Onyda XR was developed using Tris’ LiquiXR platform, producing a “smooth, extended-release profile,” according to the company. Its approval was supported by well-controlled studies of the extended-release medication.

据该公司称，Onyda XR是使用Tris'LiquiXR平台开发的，产生了“平滑的，扩展的发布配置文件”。它的批准得到了对缓释药物的良好控制研究的支持。

With Wednesday’s approval, Onyda XR will help address a substantial and growing gap in the ADHD market, which is currently suffering from a protracted and record-breaking shortage of medicines due to continuing global supply chain problems and manufacturing quality issues.

在周三的批准下，Onyda XR将帮助解决ADHD市场上巨大且不断扩大的差距，由于全球供应链问题和制造质量问题的持续存在，ADHD市场目前面临长期且创纪录的药品短缺。

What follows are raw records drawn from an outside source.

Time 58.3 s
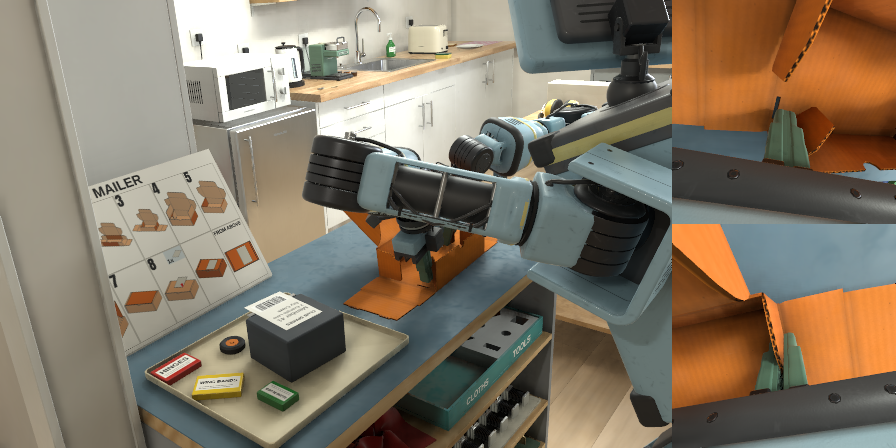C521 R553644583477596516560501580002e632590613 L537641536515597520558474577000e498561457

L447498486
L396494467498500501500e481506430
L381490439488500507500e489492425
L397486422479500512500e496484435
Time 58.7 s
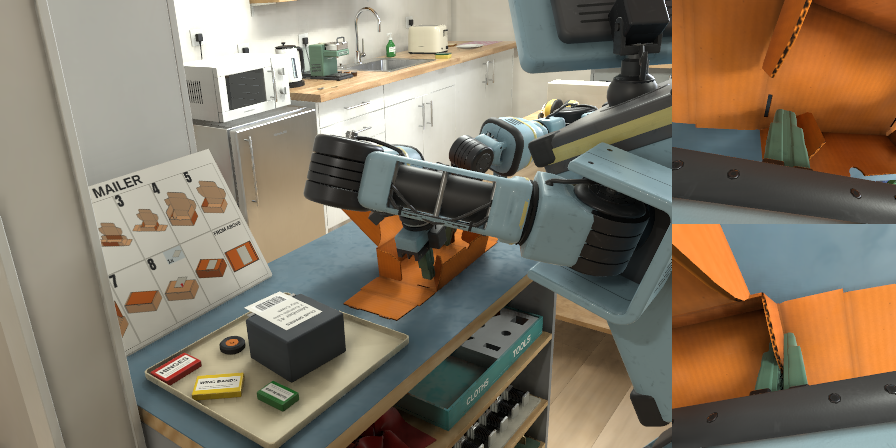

The patent expiration for Takeda’s oral amphetamine Vyvanse (lisdexamfetamine dimesylate)—a top-seller in the ADHD market, bringing in $2.52 billion between March 2021 and 2022—will also open up the space for generics that could help alleviate the shortage.

武田的口服安非他明Vyvanse（lisdexamfetamine dimesylate）是多动症市场上最畅销的药物，其专利到期后将在2021年3月至2022年期间带来25.2亿美元的收入，这也将为仿制药开辟空间，有助于缓解短缺。